A Unions obligation of fair representation in processing a grievance is basically twofold:

  1. Process the grievance with some degree of care, make an appropriate investigation of the facts, and observe contractual time limits.
  2. After making this investigation, it must decide if it will pursue the grievance further, especially whether or not it will take the grievance to arbitration. This determination must not be arbitrary, discriminatory, or in bad faith.

It is difficult to identify the precise factors leading to a conclusion in one case that a union has breached its Duty of Fair Representation, and in another case that it has not. The following tests, which are only generalizations, may be helpful:

  • Did the union approach the grievance with an open mind in an honest effort to achieve a fair result?
  • Did the union investigate the case with care and pursue all reasonable evidence suggested by the grievant?
  • Has the union treated the grievance in the same way it has dealt with similar grievances in the past?
  • Is the union’s decision not to take the case consistent with a reasonable interpretation of the contract?
  • Did the union do an adequate job in presenting the case?

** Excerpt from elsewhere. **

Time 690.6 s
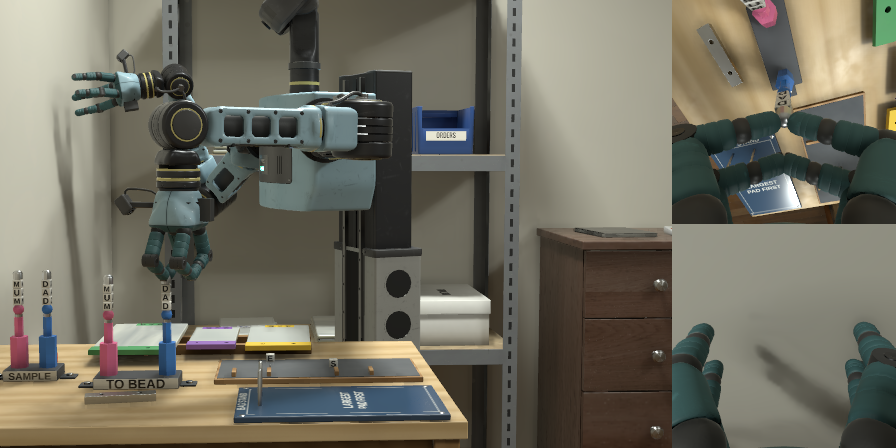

Clearly, it’s important for unions to understand their DFR obligations. As a steward, you should adhere to the following rules:

  • Do not refuse to file or process a grievance because of a worker’s sex, race, nationality, age, religion or political activity—even if you consider the employee to be a destructive force within the union. You must diligently process grievances for all employees in the bargaining unit, whether or not they have joined the union, and whether or not they are paying dues.
  • When a grievance is brought to your attention, conduct a thorough investigation of the facts. This includes interviewing witnesses. Unions have been found guilty of DFR violations when stewards or officers accepted company allegations at face value, or conducted “perfunctory” investigations.
  • Do not miss deadlines in processing grievances or in filing for arbitration. Some contracts have strict time limits. A steward who misses a deadline is risking a DFR suit against the union.
  • Keep employees informed of the progress of their grievances. If the union chooses not to arbitrate, explain the decision to the grievant (and keep a record of the date of this conversation.

A union may properly decide not to pursue a case if it concludes there is a good chance it can not win. If the union reaches this conclusion in good faith, it satisfies the Duty of Fair Representation, even if mistaken about the merits of the case.